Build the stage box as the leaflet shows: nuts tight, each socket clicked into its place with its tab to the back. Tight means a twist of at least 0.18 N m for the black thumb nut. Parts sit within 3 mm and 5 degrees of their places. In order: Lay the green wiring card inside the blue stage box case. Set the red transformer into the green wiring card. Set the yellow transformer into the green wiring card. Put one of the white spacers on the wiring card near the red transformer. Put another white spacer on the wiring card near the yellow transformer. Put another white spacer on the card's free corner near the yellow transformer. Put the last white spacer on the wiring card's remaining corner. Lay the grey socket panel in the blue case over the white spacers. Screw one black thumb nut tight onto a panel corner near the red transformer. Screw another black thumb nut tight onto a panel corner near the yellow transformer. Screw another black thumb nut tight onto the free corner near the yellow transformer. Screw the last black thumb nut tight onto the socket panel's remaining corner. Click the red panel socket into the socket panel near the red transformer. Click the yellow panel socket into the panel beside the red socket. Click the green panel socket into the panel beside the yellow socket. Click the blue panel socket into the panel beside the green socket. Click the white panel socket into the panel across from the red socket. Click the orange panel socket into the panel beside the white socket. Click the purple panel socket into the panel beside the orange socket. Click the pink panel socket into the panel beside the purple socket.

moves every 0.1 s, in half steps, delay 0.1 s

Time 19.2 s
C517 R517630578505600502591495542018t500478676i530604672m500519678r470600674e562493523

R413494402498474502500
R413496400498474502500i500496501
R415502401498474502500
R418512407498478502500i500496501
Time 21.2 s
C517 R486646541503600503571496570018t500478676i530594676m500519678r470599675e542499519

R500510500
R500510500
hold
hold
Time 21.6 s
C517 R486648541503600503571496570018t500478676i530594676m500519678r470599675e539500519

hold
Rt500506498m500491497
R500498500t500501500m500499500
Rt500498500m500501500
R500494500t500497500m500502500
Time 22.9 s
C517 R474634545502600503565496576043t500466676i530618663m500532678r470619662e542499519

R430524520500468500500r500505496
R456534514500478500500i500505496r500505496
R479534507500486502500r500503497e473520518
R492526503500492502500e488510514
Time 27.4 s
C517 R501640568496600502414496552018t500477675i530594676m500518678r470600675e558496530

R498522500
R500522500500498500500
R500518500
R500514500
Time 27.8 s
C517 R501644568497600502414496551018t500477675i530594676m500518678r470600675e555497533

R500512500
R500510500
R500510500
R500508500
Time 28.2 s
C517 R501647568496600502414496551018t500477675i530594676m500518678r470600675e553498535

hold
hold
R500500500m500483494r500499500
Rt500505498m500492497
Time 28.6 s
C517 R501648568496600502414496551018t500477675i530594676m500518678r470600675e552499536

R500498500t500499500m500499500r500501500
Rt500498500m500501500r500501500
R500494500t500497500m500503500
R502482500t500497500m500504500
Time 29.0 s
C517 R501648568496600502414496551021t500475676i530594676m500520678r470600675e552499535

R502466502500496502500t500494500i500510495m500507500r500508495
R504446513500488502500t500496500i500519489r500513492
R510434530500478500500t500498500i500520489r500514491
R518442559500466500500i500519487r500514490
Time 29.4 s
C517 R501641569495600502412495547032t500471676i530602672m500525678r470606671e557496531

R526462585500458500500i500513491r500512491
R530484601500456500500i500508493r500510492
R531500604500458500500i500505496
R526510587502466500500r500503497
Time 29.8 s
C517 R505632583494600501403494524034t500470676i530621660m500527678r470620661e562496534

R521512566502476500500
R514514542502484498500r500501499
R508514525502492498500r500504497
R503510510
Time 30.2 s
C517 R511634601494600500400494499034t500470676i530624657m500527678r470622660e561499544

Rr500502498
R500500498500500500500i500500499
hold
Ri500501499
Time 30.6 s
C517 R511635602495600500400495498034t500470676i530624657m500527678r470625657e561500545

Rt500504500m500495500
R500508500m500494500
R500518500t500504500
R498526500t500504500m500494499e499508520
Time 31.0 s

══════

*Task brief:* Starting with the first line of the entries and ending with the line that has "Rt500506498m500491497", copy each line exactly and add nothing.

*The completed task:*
Build the stage box as the leaflet shows: nuts tight, each socket clicked into its place with its tab to the back. Tight means a twist of at least 0.18 N m for the black thumb nut. Parts sit within 3 mm and 5 degrees of their places. In order: Lay the green wiring card inside the blue stage box case. Set the red transformer into the green wiring card. Set the yellow transformer into the green wiring card. Put one of the white spacers on the wiring card near the red transformer. Put another white spacer on the wiring card near the yellow transformer. Put another white spacer on the card's free corner near the yellow transformer. Put the last white spacer on the wiring card's remaining corner. Lay the grey socket panel in the blue case over the white spacers. Screw one black thumb nut tight onto a panel corner near the red transformer. Screw another black thumb nut tight onto a panel corner near the yellow transformer. Screw another black thumb nut tight onto the free corner near the yellow transformer. Screw the last black thumb nut tight onto the socket panel's remaining corner. Click the red panel socket into the socket panel near the red transformer. Click the yellow panel socket into the panel beside the red socket. Click the green panel socket into the panel beside the yellow socket. Click the blue panel socket into the panel beside the green socket. Click the white panel socket into the panel across from the red socket. Click the orange panel socket into the panel beside the white socket. Click the purple panel socket into the panel beside the orange socket. Click the pink panel socket into the panel beside the purple socket.

moves every 0.1 s, in half steps, delay 0.1 s

Time 19.2 s
C517 R517630578505600502591495542018t500478676i530604672m500519678r470600674e562493523

R413494402498474502500
R413496400498474502500i500496501
R415502401498474502500
R418512407498478502500i500496501
Time 21.2 s
C517 R486646541503600503571496570018t500478676i530594676m500519678r470599675e542499519

R500510500
R500510500
hold
hold
Time 21.6 s
C517 R486648541503600503571496570018t500478676i530594676m500519678r470599675e539500519

hold
Rt500506498m500491497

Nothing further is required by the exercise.